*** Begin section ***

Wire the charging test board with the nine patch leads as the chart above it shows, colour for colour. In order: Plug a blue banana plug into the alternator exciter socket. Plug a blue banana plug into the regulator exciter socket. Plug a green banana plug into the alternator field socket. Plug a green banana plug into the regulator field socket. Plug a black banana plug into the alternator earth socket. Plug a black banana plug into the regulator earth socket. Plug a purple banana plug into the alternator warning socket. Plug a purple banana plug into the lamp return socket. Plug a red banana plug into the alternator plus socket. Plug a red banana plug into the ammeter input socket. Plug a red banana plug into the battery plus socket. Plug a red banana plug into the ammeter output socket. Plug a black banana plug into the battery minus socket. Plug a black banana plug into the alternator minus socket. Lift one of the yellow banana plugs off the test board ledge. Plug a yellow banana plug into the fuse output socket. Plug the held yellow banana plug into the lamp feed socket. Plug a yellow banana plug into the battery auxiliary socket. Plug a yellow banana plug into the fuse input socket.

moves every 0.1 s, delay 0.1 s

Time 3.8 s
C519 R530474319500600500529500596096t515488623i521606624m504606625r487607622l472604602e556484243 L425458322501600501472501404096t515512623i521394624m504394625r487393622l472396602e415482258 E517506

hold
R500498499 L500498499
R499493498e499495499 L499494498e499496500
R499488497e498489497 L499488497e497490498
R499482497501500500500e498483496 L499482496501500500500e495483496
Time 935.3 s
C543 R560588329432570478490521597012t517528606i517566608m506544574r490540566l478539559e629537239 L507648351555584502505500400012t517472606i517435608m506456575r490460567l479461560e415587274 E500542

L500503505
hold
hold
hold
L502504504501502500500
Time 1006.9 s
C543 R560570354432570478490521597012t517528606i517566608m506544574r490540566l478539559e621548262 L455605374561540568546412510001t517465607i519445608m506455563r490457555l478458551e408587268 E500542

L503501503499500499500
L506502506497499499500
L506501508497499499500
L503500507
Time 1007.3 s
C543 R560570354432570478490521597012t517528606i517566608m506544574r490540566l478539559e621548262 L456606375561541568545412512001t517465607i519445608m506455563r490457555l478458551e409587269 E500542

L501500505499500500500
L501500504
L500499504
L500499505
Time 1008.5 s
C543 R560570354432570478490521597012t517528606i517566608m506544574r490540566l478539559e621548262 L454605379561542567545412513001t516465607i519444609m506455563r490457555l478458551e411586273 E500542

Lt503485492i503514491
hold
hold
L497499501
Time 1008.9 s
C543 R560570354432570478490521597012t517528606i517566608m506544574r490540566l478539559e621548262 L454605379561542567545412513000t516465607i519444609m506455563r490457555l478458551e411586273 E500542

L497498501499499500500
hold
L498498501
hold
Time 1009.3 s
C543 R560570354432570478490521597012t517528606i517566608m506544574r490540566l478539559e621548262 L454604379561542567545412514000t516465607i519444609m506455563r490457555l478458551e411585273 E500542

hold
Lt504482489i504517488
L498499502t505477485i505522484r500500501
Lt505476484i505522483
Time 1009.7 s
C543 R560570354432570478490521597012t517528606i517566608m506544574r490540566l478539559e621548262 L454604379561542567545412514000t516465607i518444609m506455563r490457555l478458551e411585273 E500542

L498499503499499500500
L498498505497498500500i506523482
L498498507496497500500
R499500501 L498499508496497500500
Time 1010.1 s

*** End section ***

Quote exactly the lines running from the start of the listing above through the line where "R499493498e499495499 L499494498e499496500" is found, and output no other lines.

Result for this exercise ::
Wire the charging test board with the nine patch leads as the chart above it shows, colour for colour. In order: Plug a blue banana plug into the alternator exciter socket. Plug a blue banana plug into the regulator exciter socket. Plug a green banana plug into the alternator field socket. Plug a green banana plug into the regulator field socket. Plug a black banana plug into the alternator earth socket. Plug a black banana plug into the regulator earth socket. Plug a purple banana plug into the alternator warning socket. Plug a purple banana plug into the lamp return socket. Plug a red banana plug into the alternator plus socket. Plug a red banana plug into the ammeter input socket. Plug a red banana plug into the battery plus socket. Plug a red banana plug into the ammeter output socket. Plug a black banana plug into the battery minus socket. Plug a black banana plug into the alternator minus socket. Lift one of the yellow banana plugs off the test board ledge. Plug a yellow banana plug into the fuse output socket. Plug the held yellow banana plug into the lamp feed socket. Plug a yellow banana plug into the battery auxiliary socket. Plug a yellow banana plug into the fuse input socket.

moves every 0.1 s, delay 0.1 s

Time 3.8 s
C519 R530474319500600500529500596096t515488623i521606624m504606625r487607622l472604602e556484243 L425458322501600501472501404096t515512623i521394624m504394625r487393622l472396602e415482258 E517506

hold
R500498499 L500498499
R499493498e499495499 L499494498e499496500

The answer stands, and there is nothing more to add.